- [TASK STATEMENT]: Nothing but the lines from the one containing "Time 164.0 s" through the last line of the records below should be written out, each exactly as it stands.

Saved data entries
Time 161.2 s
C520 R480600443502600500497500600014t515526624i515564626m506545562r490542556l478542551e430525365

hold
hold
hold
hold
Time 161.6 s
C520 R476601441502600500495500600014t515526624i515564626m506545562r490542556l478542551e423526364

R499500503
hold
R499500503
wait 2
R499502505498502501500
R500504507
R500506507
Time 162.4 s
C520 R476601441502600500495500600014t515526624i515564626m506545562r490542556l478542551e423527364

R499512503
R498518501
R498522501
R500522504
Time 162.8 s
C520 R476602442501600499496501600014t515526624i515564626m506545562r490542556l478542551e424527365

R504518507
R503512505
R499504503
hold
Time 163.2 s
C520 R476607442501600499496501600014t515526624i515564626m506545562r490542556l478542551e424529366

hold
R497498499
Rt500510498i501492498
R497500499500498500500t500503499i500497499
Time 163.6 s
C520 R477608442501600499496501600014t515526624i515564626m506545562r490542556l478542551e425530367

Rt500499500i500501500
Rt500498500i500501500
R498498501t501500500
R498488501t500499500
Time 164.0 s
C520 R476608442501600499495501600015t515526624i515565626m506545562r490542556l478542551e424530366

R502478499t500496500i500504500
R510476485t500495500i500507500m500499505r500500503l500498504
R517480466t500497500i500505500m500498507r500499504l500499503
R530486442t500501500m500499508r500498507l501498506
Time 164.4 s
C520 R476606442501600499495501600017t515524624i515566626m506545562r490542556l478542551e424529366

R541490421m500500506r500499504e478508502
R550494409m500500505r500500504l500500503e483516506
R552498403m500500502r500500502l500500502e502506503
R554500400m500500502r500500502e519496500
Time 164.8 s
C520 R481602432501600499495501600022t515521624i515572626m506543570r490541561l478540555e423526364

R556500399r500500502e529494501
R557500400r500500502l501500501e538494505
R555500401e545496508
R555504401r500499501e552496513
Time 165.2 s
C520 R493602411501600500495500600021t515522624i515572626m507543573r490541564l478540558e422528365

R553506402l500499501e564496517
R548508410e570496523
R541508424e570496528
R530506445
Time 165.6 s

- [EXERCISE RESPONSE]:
Time 164.0 s
C520 R476608442501600499495501600015t515526624i515565626m506545562r490542556l478542551e424530366

R502478499t500496500i500504500
R510476485t500495500i500507500m500499505r500500503l500498504
R517480466t500497500i500505500m500498507r500499504l500499503
R530486442t500501500m500499508r500498507l501498506
Time 164.4 s
C520 R476606442501600499495501600017t515524624i515566626m506545562r490542556l478542551e424529366

R541490421m500500506r500499504e478508502
R550494409m500500505r500500504l500500503e483516506
R552498403m500500502r500500502l500500502e502506503
R554500400m500500502r500500502e519496500
Time 164.8 s
C520 R481602432501600499495501600022t515521624i515572626m506543570r490541561l478540555e423526364

R556500399r500500502e529494501
R557500400r500500502l501500501e538494505
R555500401e545496508
R555504401r500499501e552496513
Time 165.2 s
C520 R493602411501600500495500600021t515522624i515572626m507543573r490541564l478540558e422528365

R553506402l500499501e564496517
R548508410e570496523
R541508424e570496528
R530506445
Time 165.6 s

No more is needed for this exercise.